Одним словом, Клойстергам с его хриплыми соборными колоколами, с его такими же хриплыми грачами, снующими над башней собора, и с еще более хриплыми не так заметными «грачами», размещающимися в креслах внизу собора, – это город не нашего, а давно прошедшего времени. Обломки старых стен и часовни, посвященной какому-нибудь святому, здания женской обители и монастыря и т. д. как-то странно вклинились в новые дома и сады, подобно тому как такие же отжившие понятия поселились в сознании многих клойстергамских жителей. Все тут носит печать прошлого. Даже единственный в городе ростовщик не выдает более ссуд и тщетно старается распродать накопившиеся у него запасы, среди которых самое дорогое – это старые, словно вспотевшие, с побледневшими или почерневшими циферблатами часы, сломанные, поблекшие щипцы для сахара и разрозненные тома каких-то книг мрачного содержания. Самые обильные и приятные доказательства прогрессивной, победоносной жизни Клойстергама – это процветающие, богатые буйной растительностью многочисленные сады. Даже обветшалый, жалкий маленький местный театр имеет свой садик, и, когда злой дух по ходу действия проваливается со сцены в преисподнюю, он падает на этот клочок земли среди бобов или устричных раковин, смотря по сезону.
В самом центре Клойстергама возвышается Монастырский дом – старое-престарое почтенное кирпичное здание, теперешнее название которого, вероятно, связано с легендой о том, что в нем когда-то был женский монастырь и жили монахини. На тяжелых старинных его воротах блестит начищенная медная вывеска с надписью: «Пансион для девиц. Мисс Твинклтон». Фасад у этого дома такой старый и обветшалый, а медная вывеска так ярко сияет и бросается в глаза, что прохожий с некоторым воображением может представить себе, глядя на это здание, старого отжившего щеголя с новеньким блестящим моноклем в слепом глазу.

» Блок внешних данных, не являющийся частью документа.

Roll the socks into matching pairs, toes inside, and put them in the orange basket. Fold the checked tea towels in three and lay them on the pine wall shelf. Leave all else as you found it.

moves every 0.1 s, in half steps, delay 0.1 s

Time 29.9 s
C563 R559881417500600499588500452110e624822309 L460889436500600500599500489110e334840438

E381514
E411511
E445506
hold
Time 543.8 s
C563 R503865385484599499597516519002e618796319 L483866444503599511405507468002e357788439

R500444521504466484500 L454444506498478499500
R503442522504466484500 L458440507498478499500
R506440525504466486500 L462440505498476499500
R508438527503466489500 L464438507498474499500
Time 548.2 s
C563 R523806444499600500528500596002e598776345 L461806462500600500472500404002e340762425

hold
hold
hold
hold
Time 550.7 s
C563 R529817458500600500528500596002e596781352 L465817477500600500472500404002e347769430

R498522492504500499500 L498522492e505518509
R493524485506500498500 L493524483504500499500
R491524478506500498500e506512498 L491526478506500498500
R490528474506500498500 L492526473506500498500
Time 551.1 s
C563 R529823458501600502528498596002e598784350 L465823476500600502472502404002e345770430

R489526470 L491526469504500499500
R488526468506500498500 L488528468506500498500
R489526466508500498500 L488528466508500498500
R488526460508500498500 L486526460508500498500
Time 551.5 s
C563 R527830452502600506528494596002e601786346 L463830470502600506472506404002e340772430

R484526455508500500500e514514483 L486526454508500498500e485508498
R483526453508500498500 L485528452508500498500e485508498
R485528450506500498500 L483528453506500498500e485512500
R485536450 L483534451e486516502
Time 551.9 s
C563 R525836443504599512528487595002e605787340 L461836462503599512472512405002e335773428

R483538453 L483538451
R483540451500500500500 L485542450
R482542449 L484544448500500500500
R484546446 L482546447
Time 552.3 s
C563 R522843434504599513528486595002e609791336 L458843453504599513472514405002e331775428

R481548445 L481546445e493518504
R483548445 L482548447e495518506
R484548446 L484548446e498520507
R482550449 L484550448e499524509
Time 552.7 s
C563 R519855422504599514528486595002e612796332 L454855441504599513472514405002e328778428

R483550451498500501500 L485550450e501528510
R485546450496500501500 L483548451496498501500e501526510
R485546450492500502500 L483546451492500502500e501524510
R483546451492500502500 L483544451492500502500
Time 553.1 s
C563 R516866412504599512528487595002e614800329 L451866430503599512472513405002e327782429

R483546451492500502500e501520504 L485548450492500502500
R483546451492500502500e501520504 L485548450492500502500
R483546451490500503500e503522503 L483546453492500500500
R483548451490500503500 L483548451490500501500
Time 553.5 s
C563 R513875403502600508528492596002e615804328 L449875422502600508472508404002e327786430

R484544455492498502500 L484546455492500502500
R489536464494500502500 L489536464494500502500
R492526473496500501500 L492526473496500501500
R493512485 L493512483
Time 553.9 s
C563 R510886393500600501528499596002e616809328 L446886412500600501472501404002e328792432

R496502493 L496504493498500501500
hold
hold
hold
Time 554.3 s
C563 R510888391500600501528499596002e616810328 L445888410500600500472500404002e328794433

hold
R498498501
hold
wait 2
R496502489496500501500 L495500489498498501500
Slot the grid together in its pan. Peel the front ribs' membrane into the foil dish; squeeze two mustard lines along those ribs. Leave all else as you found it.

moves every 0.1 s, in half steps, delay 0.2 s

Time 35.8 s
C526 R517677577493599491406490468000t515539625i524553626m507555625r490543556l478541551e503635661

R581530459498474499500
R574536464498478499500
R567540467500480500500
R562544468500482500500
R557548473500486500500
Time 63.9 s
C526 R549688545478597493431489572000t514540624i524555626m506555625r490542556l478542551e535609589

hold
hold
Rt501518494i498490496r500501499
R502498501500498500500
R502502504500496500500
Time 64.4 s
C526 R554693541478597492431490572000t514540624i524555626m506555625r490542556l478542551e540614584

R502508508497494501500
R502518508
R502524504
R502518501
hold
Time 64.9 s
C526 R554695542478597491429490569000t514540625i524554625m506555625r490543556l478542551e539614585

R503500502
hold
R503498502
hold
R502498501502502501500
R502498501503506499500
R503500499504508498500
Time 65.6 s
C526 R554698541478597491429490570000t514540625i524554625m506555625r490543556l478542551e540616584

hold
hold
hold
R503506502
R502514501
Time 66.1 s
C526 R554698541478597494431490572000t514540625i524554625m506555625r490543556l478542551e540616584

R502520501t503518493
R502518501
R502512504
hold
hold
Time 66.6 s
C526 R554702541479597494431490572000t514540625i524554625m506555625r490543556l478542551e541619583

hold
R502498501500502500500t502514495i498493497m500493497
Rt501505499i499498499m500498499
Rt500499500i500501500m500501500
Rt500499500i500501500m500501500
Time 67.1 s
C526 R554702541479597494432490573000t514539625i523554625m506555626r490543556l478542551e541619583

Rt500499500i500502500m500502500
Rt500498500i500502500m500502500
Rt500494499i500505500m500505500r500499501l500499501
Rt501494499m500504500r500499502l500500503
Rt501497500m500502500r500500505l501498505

Ходили ли по этим коридорам в те времена монахини (бывшие, по слухам, намного скромнее, чем сегодняшние их ровесницы) с опущенными головами, чтобы не натолкнуться на нависшие над головами балки потолков в низеньких кельях; сидели ли они в глубоких амбразурах, перебирая четки для умерщвления своей плоти, а не нанизывая их в ожерелье для своего украшения; были ли некоторые из них замурованы живыми в углублениях ниш или выдающихся углах здания за то, что в них бродила еще та закваска матери Природы, которая до сих пор поддерживает жизнь сего мира, – все это вопросы, быть может, интересные лишь призракам, посещавшим этот дом (если таковые были), но они не упоминались в полугодовом балансе мисс Твинклтон. Они не появлялись ни в статьях постоянного, ни в статьях срочного расхода, ни как пансионерки, ни как приходящие. Дама, руководившая поэтическим просвещением воспитанниц этого учреждения за мизерную плату, не имела в своем списке стихотворений ни одного, посвященного такой бесприбыльной теме.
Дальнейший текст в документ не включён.